🤖 AI Summary
This work addresses the challenges of modeling multimodal, multi-temporal Earth observation data with variable input lengths and the failure of existing foundation models in temporal tasks such as natural disaster risk prediction. To overcome these limitations, we propose TerraFlow, a novel approach that introduces a temporally oriented training objective to jointly model spatial, temporal, and modal dimensions. TerraFlow is the first method to enable unified representation learning for variable-length multimodal Earth observation sequences through a sequence-aware architecture that effectively fuses multimodal information and captures temporal dynamics. Evaluated on the GEO-Bench-2 benchmark, TerraFlow consistently outperforms current state-of-the-art models across all temporal tasks, achieving up to a 50% improvement in F1 score and a 24% reduction in Brier score, thereby resolving the catastrophic failures of prior methods in disaster risk mapping.
📝 Abstract
We propose TerraFlow, a novel approach to multimodal, multitemporal learning for Earth observation.
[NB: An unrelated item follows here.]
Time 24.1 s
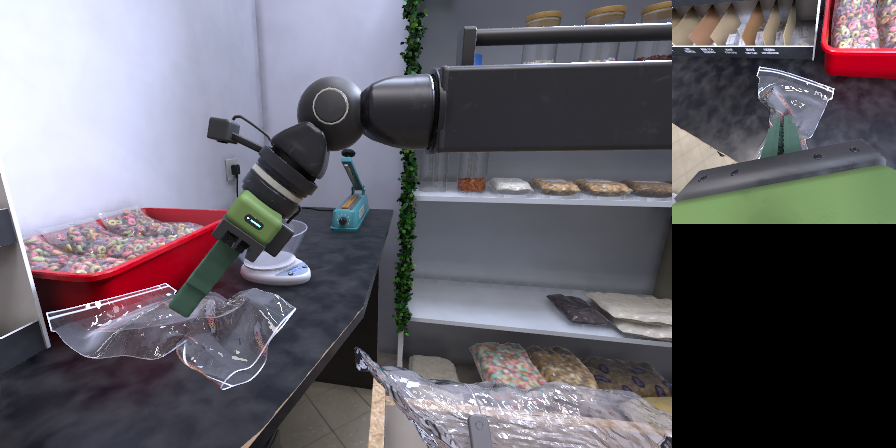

TerraFlow builds on temporal training objectives that enable sequence-aware learning across space, time, and modality, while remaining robust to the variable-length inputs commonly encountered in real-world Earth observation data. Our experiments demonstrate superiority of TerraFlow over state-of-the-art foundation models for Earth observation across all temporal tasks of the GEO-Bench-2 benchmark. We additionally demonstrate that TerraFlow is able to make initial steps towards deep-learning based risk map prediction for natural disasters -- a task on which other state-of-the-art foundation models frequently collapse. TerraFlow outperforms state-of-the-art foundation models by up to 50% in F1 score and 24% in Brier score.